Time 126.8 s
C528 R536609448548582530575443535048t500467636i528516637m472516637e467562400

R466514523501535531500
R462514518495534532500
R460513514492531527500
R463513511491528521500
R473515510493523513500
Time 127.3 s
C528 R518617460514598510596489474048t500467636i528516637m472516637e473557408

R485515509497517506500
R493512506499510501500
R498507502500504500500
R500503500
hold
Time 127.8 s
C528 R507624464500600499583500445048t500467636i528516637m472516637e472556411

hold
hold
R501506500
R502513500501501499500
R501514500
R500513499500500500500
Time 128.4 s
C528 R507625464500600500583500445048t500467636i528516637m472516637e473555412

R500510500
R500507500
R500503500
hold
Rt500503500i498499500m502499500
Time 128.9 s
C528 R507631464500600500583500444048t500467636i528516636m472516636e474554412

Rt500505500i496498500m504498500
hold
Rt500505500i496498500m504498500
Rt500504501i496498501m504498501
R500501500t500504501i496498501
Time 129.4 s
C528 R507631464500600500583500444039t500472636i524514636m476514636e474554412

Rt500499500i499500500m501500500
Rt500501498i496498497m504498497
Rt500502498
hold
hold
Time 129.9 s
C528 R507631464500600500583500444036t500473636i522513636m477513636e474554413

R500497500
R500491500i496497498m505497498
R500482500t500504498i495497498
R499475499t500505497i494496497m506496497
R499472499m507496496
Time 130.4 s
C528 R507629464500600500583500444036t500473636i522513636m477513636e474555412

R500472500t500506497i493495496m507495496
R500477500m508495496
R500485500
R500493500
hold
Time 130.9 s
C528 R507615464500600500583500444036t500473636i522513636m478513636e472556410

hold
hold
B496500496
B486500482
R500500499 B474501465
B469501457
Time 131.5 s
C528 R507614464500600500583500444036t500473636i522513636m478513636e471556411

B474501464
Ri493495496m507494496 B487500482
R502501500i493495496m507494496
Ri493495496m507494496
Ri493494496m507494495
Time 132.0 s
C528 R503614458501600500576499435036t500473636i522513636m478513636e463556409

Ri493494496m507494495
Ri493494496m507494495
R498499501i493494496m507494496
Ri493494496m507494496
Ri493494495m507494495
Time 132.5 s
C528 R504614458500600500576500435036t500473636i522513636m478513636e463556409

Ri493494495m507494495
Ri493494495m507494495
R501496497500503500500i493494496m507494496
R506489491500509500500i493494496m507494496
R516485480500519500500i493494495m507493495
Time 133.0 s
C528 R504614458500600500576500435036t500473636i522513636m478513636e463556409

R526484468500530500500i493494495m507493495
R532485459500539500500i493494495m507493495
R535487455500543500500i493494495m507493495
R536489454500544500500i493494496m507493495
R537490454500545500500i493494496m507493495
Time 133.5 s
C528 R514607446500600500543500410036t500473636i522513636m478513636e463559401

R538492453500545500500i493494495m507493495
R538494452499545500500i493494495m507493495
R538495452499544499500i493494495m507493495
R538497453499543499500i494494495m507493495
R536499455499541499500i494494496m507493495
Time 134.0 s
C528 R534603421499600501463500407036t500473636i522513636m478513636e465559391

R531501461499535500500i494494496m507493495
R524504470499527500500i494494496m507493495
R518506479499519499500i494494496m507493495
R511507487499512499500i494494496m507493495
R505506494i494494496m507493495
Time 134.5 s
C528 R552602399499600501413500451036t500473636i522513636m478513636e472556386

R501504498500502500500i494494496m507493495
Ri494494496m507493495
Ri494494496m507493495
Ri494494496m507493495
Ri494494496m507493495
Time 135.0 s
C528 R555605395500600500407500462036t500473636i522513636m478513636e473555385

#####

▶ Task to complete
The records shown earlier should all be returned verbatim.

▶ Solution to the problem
Time 126.8 s
C528 R536609448548582530575443535048t500467636i528516637m472516637e467562400

R466514523501535531500
R462514518495534532500
R460513514492531527500
R463513511491528521500
R473515510493523513500
Time 127.3 s
C528 R518617460514598510596489474048t500467636i528516637m472516637e473557408

R485515509497517506500
R493512506499510501500
R498507502500504500500
R500503500
hold
Time 127.8 s
C528 R507624464500600499583500445048t500467636i528516637m472516637e472556411

hold
hold
R501506500
R502513500501501499500
R501514500
R500513499500500500500
Time 128.4 s
C528 R507625464500600500583500445048t500467636i528516637m472516637e473555412

R500510500
R500507500
R500503500
hold
Rt500503500i498499500m502499500
Time 128.9 s
C528 R507631464500600500583500444048t500467636i528516636m472516636e474554412

Rt500505500i496498500m504498500
hold
Rt500505500i496498500m504498500
Rt500504501i496498501m504498501
R500501500t500504501i496498501
Time 129.4 s
C528 R507631464500600500583500444039t500472636i524514636m476514636e474554412

Rt500499500i499500500m501500500
Rt500501498i496498497m504498497
Rt500502498
hold
hold
Time 129.9 s
C528 R507631464500600500583500444036t500473636i522513636m477513636e474554413

R500497500
R500491500i496497498m505497498
R500482500t500504498i495497498
R499475499t500505497i494496497m506496497
R499472499m507496496
Time 130.4 s
C528 R507629464500600500583500444036t500473636i522513636m477513636e474555412

R500472500t500506497i493495496m507495496
R500477500m508495496
R500485500
R500493500
hold
Time 130.9 s
C528 R507615464500600500583500444036t500473636i522513636m478513636e472556410

hold
hold
B496500496
B486500482
R500500499 B474501465
B469501457
Time 131.5 s
C528 R507614464500600500583500444036t500473636i522513636m478513636e471556411

B474501464
Ri493495496m507494496 B487500482
R502501500i493495496m507494496
Ri493495496m507494496
Ri493494496m507494495
Time 132.0 s
C528 R503614458501600500576499435036t500473636i522513636m478513636e463556409

Ri493494496m507494495
Ri493494496m507494495
R498499501i493494496m507494496
Ri493494496m507494496
Ri493494495m507494495
Time 132.5 s
C528 R504614458500600500576500435036t500473636i522513636m478513636e463556409

Ri493494495m507494495
Ri493494495m507494495
R501496497500503500500i493494496m507494496
R506489491500509500500i493494496m507494496
R516485480500519500500i493494495m507493495
Time 133.0 s
C528 R504614458500600500576500435036t500473636i522513636m478513636e463556409

R526484468500530500500i493494495m507493495
R532485459500539500500i493494495m507493495
R535487455500543500500i493494495m507493495
R536489454500544500500i493494496m507493495
R537490454500545500500i493494496m507493495
Time 133.5 s
C528 R514607446500600500543500410036t500473636i522513636m478513636e463559401

R538492453500545500500i493494495m507493495
R538494452499545500500i493494495m507493495
R538495452499544499500i493494495m507493495
R538497453499543499500i494494495m507493495
R536499455499541499500i494494496m507493495
Time 134.0 s
C528 R534603421499600501463500407036t500473636i522513636m478513636e465559391

R531501461499535500500i494494496m507493495
R524504470499527500500i494494496m507493495
R518506479499519499500i494494496m507493495
R511507487499512499500i494494496m507493495
R505506494i494494496m507493495
Time 134.5 s
C528 R552602399499600501413500451036t500473636i522513636m478513636e472556386

R501504498500502500500i494494496m507493495
Ri494494496m507493495
Ri494494496m507493495
Ri494494496m507493495
Ri494494496m507493495
Time 135.0 s
C528 R555605395500600500407500462036t500473636i522513636m478513636e473555385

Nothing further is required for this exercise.